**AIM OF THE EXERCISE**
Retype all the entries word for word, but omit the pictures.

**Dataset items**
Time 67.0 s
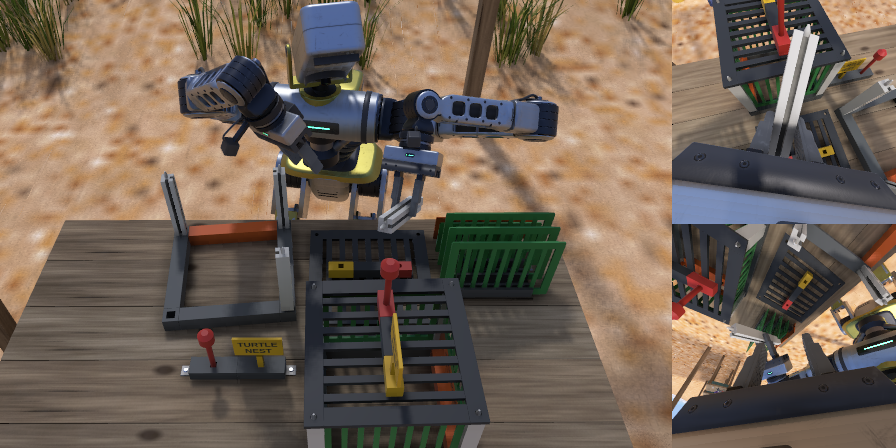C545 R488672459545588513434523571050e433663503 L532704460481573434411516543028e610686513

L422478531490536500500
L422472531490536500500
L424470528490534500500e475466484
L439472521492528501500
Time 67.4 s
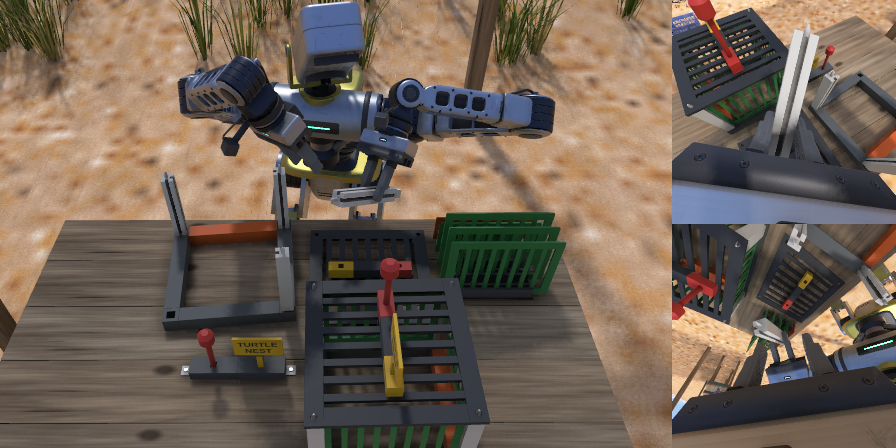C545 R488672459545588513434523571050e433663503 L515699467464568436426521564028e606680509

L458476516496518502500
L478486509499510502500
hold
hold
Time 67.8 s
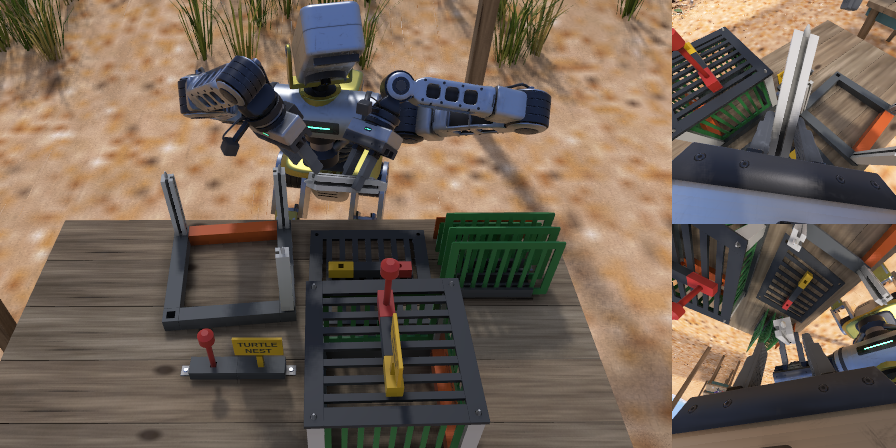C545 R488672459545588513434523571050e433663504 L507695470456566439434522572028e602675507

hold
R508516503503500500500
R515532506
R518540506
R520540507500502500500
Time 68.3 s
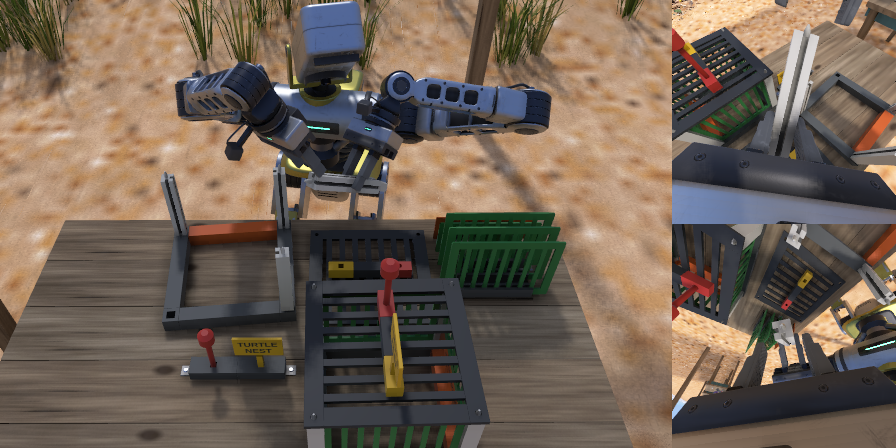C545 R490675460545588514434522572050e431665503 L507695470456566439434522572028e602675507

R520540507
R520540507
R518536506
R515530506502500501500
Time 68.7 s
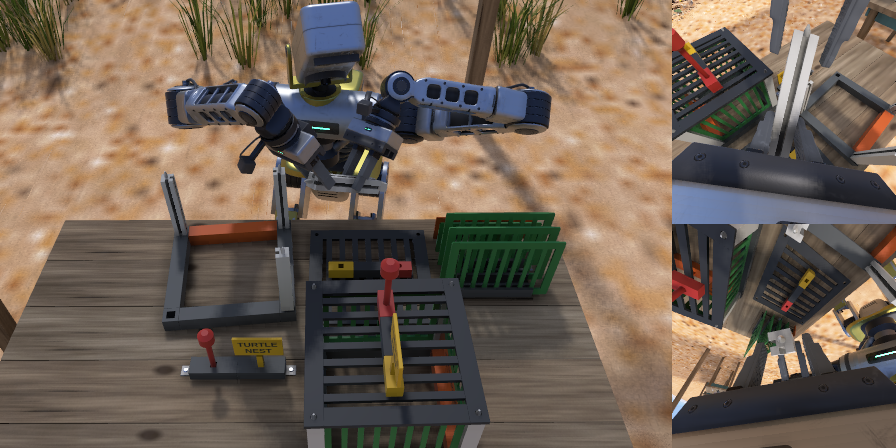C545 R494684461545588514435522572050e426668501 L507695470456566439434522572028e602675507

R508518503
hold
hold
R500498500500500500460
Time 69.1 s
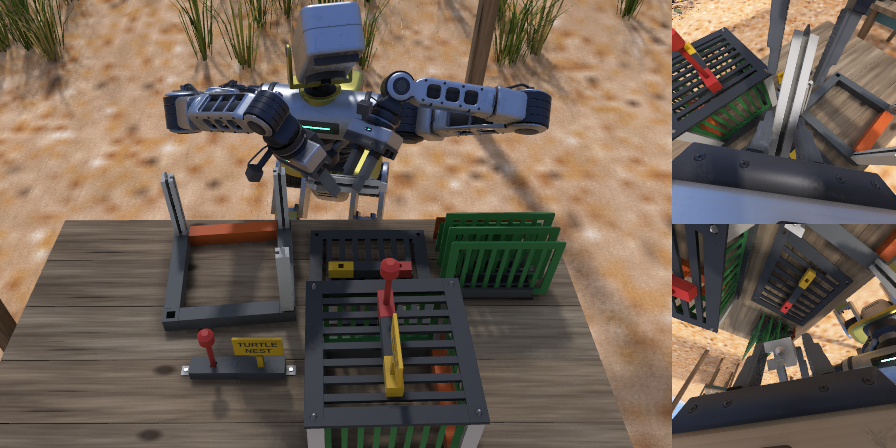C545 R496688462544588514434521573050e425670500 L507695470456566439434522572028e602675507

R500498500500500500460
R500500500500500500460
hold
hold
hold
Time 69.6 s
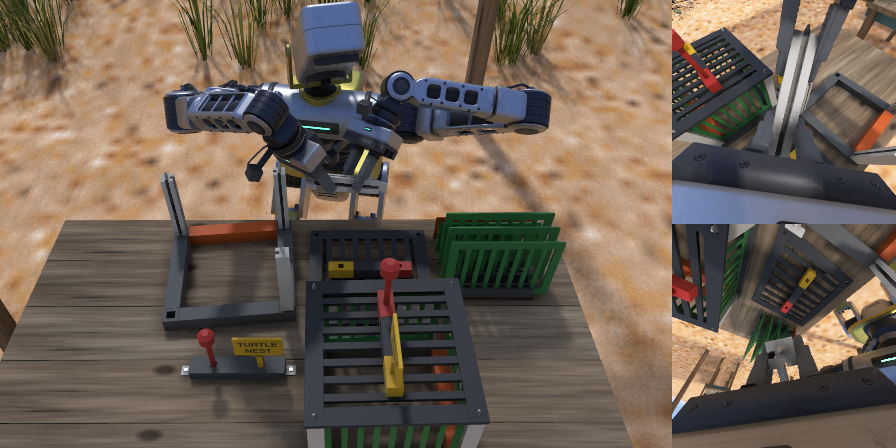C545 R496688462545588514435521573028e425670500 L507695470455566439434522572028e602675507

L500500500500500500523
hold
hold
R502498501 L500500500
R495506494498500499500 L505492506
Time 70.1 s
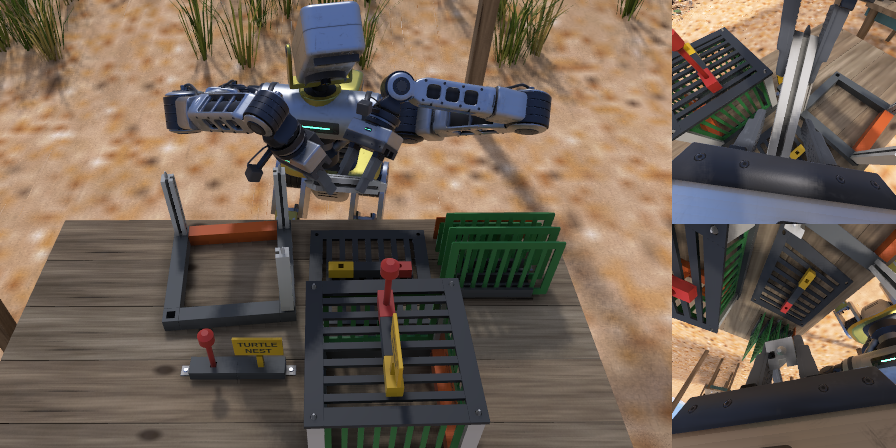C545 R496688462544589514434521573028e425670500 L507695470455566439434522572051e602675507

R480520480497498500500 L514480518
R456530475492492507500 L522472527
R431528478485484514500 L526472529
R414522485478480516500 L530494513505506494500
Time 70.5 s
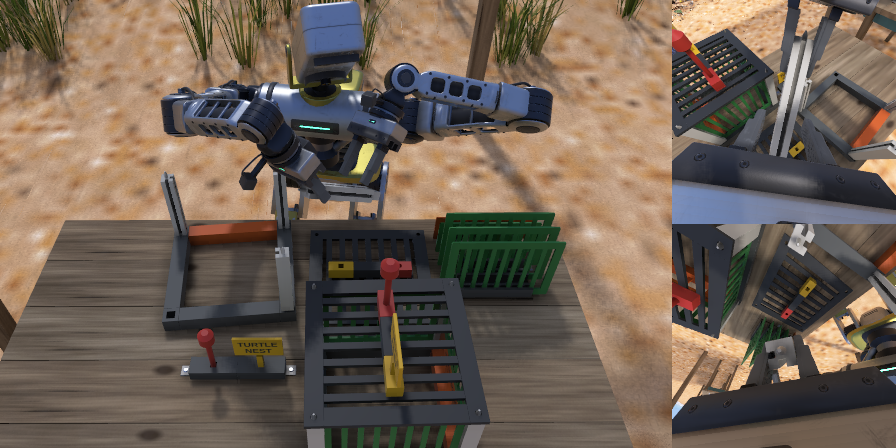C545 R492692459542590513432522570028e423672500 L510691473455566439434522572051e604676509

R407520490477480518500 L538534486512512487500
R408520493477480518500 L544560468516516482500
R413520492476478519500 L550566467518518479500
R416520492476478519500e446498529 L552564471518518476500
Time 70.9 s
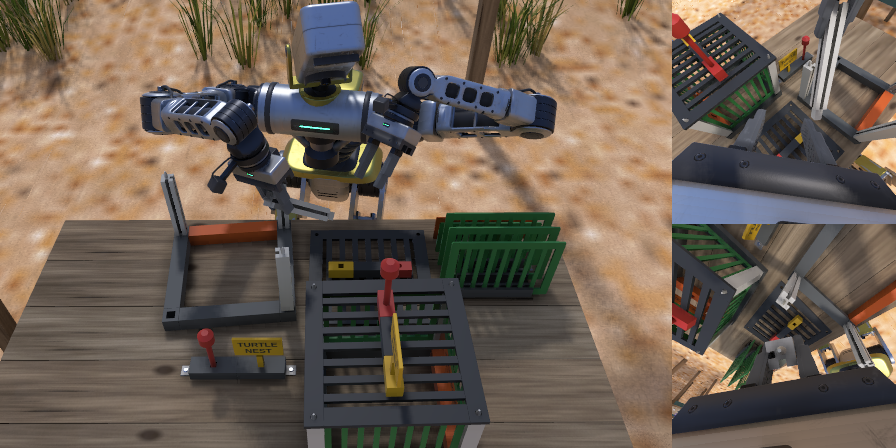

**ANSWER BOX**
Time 67.0 s
C545 R488672459545588513434523571050e433663503 L532704460481573434411516543028e610686513

L422478531490536500500
L422472531490536500500
L424470528490534500500e475466484
L439472521492528501500
Time 67.4 s
C545 R488672459545588513434523571050e433663503 L515699467464568436426521564028e606680509

L458476516496518502500
L478486509499510502500
hold
hold
Time 67.8 s
C545 R488672459545588513434523571050e433663504 L507695470456566439434522572028e602675507

hold
R508516503503500500500
R515532506
R518540506
R520540507500502500500
Time 68.3 s
C545 R490675460545588514434522572050e431665503 L507695470456566439434522572028e602675507

R520540507
R520540507
R518536506
R515530506502500501500
Time 68.7 s
C545 R494684461545588514435522572050e426668501 L507695470456566439434522572028e602675507

R508518503
hold
hold
R500498500500500500460
Time 69.1 s
C545 R496688462544588514434521573050e425670500 L507695470456566439434522572028e602675507

R500498500500500500460
R500500500500500500460
hold
hold
hold
Time 69.6 s
C545 R496688462545588514435521573028e425670500 L507695470455566439434522572028e602675507

L500500500500500500523
hold
hold
R502498501 L500500500
R495506494498500499500 L505492506
Time 70.1 s
C545 R496688462544589514434521573028e425670500 L507695470455566439434522572051e602675507

R480520480497498500500 L514480518
R456530475492492507500 L522472527
R431528478485484514500 L526472529
R414522485478480516500 L530494513505506494500
Time 70.5 s
C545 R492692459542590513432522570028e423672500 L510691473455566439434522572051e604676509

R407520490477480518500 L538534486512512487500
R408520493477480518500 L544560468516516482500
R413520492476478519500 L550566467518518479500
R416520492476478519500e446498529 L552564471518518476500
Time 70.9 s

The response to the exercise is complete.